David Thomas, PhD
National Institute on Drug Abuse
John and Emma Bonica Public Service Award
How did you enter the field of pain?
My entry into the field was rather random, which often happens with careers. I was a graduate student at The American University (AU) in Washington DC and was working in experimental psychology laboratory. The NIH was just up the road, and within the National Institute of Dental Research (now NIDCR), Dr. Ronald Dubner led an extraordinary pain research group which had an international reputation for excellence in the pain field. It was an amazing team! One research program from the Dubner team included studying pain in awake behaving monkeys. This research was very sophisticated and cutting-edge, requiring a team of scientists with a variety of skill sets. And part of these studies required training monkeys to engage in complex behavioral tasks including identifying and responding to various stimuli (including slightly noxious heat stimuli) for rewards. Thus, a graduate student from a behavioral psychology laboratory was of use. In fact, noted pain researcher Dr. Cathrine Bushnell was at The American University and hired by Dr. Dubner to set up and run many of these studies. When she left the NIH, they came back to The American University looking for someone to continue this work. I spent the next 10 years working in this NIDR pain program.
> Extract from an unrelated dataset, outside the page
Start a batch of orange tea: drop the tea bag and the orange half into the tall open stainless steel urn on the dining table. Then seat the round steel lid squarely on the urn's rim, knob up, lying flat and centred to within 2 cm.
How did you get to where you are in your career today?
Following my postdoctoral work at the NIDR, I left the NIH for a position at the University of Chicago, working with Dr. Donna Hammond on opioid and pain research, which was funded by the National Institute of Drug Abuse (NIDA). I was initially surprised that NIDA supported pain research. And from there, I joined NIDA in 1995 to help run their pain and opioid program. It no longer surprised me that NIDA supported pain research. In fact, it makes perfect sense, and I have promoted pain research at NIDA and the NIH ever since.
Why do you work in pain?
I work in the pain field because I am trying to help reduce suffering. Pain can rob people of their quality of life. It can become a disease without mercy. Pain is too often dismissed by those who are not afflicted. We need some fundamental changes in how we treat pain and how people in pain are treated. Given my position in the government and my experience in the pain field, I can help make a difference and help people in pain. For me, it is a mission, and I cannot imagine myself in another field.
What is your favorite part of your work, and why?
My favorite part of my job is interacting with people who are in pain. Sometimes I can help them in various ways. Other times, I serve more as moral support. But at the end of the day, these are the people we are trying to help, and it is a nice reminder that what we do in the field has a real purpose.